Наш остров стал называться Островом желтых собак гораздо позже — когда на нем поселилась пара золотистых ретриверов. Кто-то привез их с материка и сбросил в протоку между островами — видимо, в надежде, что собаки утонут. Но ветер и прилив в кои-то веки помогли бедолагам, и псы выплыли. Поскольку на острове водились в изобилии дикие кролики, водяные крысы и чайки, собаки не умерли с голоду и стали отличными охотниками. Как и лос-анджелесские койоты, местные псы редко подходят к людям. За исключением моей матери. Рядом с ней они становятся ручными — ложатся, перекатываются на спину и дрыгают лапами, как будто ожидают, что Мэй почешет им брюхо. Но она почти никогда этого не делает.
Было бы удобнее (и логичнее) прочесть завещание в городе, в офисе у поверенного Евы, или прямо у нее дома, но Мэй, разумеется, не хочет ехать в Салем.
Никого из нас не радует эта идея.
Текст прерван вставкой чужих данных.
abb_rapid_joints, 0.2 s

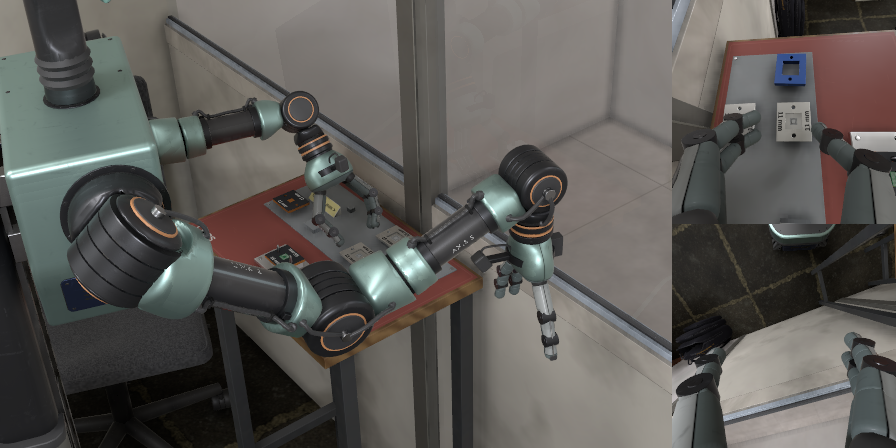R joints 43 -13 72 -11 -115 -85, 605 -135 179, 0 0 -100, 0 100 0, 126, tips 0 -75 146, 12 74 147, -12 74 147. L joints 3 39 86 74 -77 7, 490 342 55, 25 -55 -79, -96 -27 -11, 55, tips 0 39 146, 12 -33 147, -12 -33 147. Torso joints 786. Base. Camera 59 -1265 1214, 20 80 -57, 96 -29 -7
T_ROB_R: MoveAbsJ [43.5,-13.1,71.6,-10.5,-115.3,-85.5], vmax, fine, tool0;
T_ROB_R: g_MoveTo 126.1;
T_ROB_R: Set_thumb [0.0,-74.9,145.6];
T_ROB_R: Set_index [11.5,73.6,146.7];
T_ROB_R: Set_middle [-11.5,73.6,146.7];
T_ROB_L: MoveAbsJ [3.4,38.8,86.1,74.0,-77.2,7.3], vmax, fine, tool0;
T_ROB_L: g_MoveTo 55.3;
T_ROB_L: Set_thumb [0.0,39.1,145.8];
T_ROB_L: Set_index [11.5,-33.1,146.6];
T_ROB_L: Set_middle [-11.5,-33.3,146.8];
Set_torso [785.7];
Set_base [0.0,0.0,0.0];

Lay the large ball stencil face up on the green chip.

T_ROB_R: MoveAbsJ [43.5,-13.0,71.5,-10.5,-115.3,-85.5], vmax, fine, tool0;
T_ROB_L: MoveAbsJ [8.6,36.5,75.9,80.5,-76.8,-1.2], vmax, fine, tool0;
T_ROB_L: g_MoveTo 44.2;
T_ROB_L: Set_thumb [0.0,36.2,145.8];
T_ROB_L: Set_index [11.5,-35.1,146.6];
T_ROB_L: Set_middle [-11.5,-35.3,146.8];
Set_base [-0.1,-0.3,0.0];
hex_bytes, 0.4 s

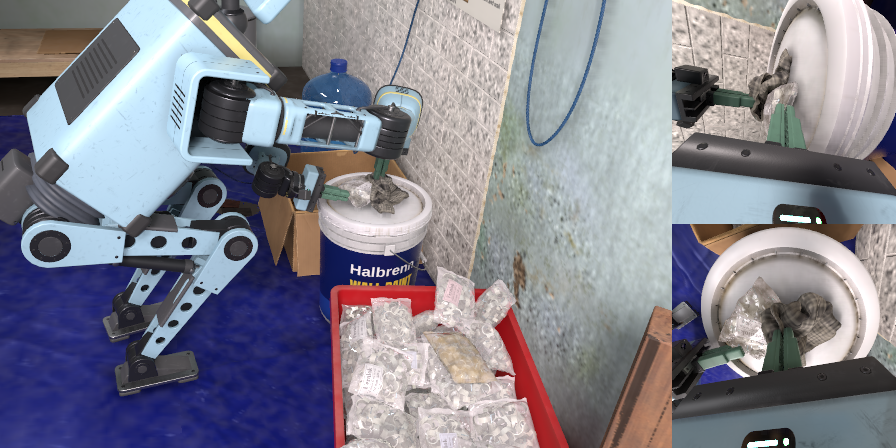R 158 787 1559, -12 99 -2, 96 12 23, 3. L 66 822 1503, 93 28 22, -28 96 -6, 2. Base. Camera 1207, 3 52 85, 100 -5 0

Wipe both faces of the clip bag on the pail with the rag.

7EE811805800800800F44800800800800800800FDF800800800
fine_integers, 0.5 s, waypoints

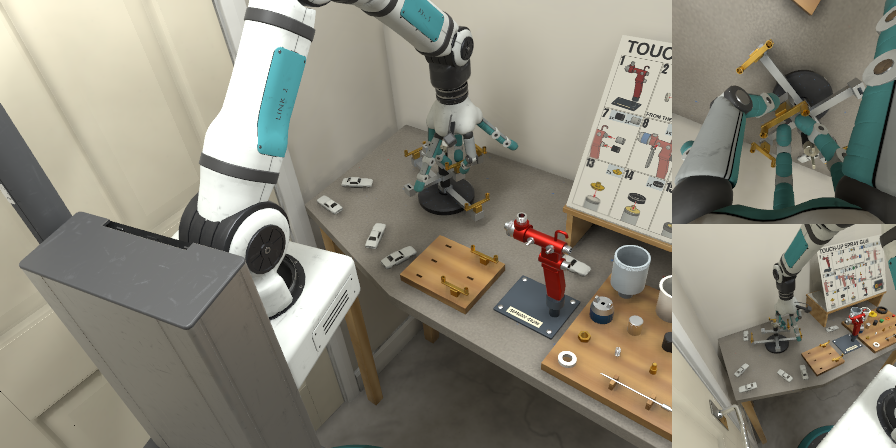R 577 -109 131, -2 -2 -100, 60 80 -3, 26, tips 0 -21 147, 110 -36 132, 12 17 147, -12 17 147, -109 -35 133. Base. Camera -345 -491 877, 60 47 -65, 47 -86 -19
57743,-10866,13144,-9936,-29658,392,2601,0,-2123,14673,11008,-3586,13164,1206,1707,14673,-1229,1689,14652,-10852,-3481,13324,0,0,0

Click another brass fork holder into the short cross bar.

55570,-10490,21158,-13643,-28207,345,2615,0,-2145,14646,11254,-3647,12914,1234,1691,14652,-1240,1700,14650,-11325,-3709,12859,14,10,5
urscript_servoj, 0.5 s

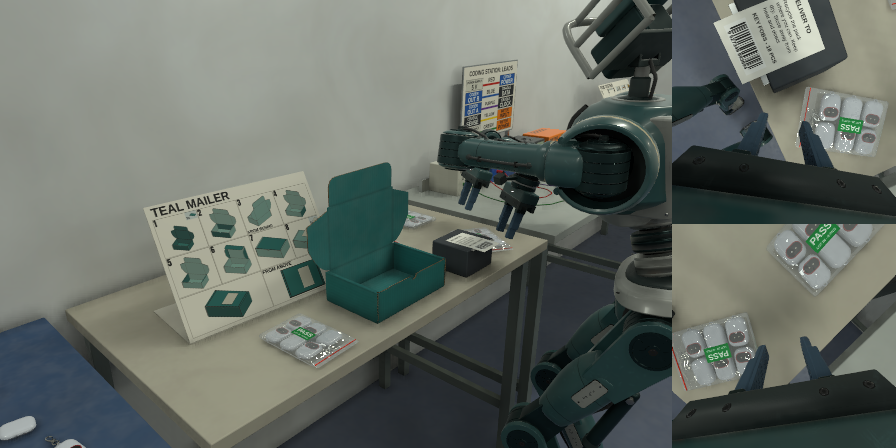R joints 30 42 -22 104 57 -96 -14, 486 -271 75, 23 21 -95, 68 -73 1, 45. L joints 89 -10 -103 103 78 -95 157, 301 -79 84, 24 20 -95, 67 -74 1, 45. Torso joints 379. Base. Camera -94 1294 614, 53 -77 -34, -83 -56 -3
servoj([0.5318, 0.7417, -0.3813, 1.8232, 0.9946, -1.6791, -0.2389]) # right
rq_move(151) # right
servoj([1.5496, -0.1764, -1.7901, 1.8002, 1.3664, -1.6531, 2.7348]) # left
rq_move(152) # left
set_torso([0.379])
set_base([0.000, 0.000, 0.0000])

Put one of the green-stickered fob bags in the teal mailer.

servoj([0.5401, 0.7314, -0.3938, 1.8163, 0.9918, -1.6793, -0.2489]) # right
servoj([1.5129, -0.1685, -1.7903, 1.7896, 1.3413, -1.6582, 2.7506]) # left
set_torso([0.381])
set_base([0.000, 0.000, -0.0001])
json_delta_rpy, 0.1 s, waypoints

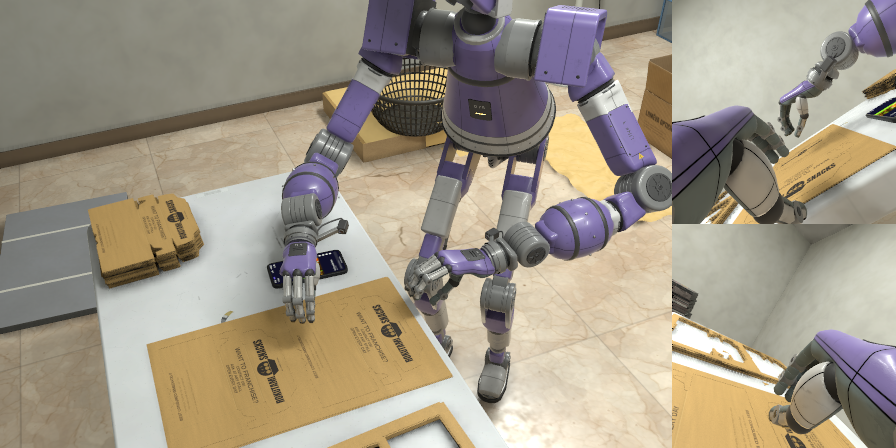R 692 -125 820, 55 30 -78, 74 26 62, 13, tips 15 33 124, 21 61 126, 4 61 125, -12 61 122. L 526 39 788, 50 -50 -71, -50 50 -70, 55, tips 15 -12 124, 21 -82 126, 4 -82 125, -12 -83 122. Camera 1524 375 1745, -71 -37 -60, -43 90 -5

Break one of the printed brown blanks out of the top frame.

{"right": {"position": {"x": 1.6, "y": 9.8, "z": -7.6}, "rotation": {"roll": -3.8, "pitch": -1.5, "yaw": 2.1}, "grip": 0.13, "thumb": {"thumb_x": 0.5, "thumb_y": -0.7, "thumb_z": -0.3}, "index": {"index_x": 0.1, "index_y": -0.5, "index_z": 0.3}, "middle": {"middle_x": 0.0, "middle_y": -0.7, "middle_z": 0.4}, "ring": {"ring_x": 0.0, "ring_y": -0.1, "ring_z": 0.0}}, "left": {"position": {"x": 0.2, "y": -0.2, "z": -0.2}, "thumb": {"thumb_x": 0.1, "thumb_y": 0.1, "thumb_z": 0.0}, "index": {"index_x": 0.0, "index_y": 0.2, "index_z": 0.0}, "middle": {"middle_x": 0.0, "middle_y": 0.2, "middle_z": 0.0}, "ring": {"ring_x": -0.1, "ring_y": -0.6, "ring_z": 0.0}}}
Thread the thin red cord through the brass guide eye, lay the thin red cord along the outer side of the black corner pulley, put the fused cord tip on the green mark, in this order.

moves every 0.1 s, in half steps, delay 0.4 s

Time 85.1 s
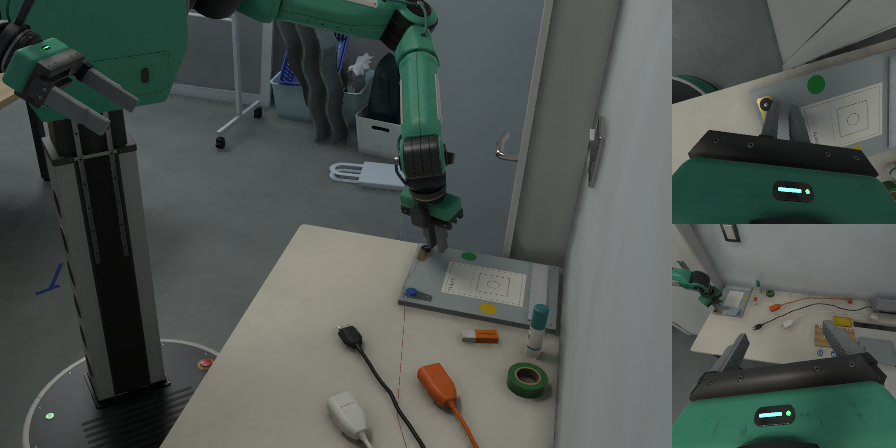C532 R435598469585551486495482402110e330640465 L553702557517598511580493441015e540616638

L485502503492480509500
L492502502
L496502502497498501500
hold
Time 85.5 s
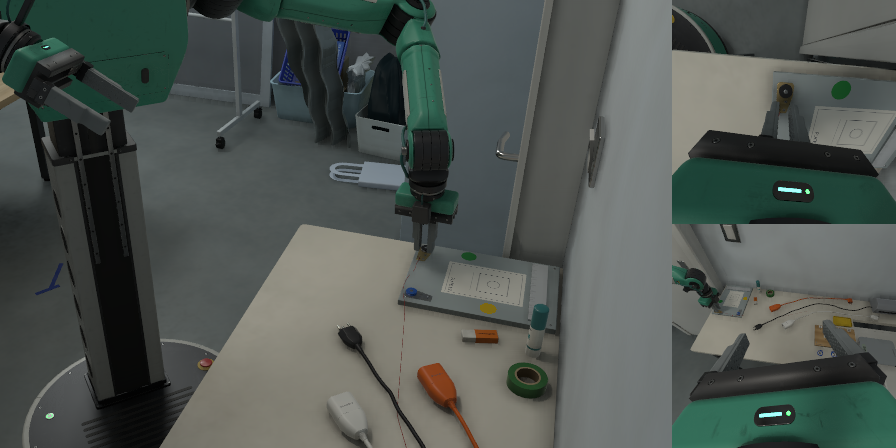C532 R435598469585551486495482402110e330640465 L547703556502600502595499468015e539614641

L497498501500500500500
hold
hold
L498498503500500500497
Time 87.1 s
Мы с Бизером и Аней садимся на «Китобой». В гавани спокойно, но, как только минуем Пич-Пойнт, начинает дуть ветер, и кое-где волны достигают приличной высоты.
— Не знаю, зачем нам ехать, — говорит Аня Бизеру. — Нам ведь уже известно, что она собиралась все оставить Эмме.
Брат не отвечает и уверенно причаливает, как и подобает настоящему жителю острова. Ане следовало бы впечатлиться.
Поверенный появляется вместе с отцом Уордом. Мы доходим до конца причала, когда замечаем пассажирский катер, который замедляет ход и разворачивается, входя в пролив. Бизер возвращается, чтобы встретить его.
— Я скучаю по Еве, — говорит Аня, глядя в сторону города.
— Я тоже, — отвечаю я.
Наверное, Аня мне не верит. Ведь я ни разу за пятнадцать лет не навестила Еву. С точки зрения Ани, все мы странные. Мэй не пришла на похороны. А я ни разу не наведалась в Салем. Аня нас не понимает. Она думает, что мы не любили Еву. Но она ошибается. Я любила Еву больше всех на свете. Я сердита на Мэй за то, что она не пришла на похороны, но все-таки не сомневаюсь, что мать тоже любила Еву.
Мы молча идем к дому.
С холма видно красное здание школы, где работают кружевницы. Там двадцать мастериц, стулья сдвинуты кружком, в центре — чтица. Несколько детей сидят в сторонке, кружком поменьше. Видимо, кто-то из женщин дает им уроки.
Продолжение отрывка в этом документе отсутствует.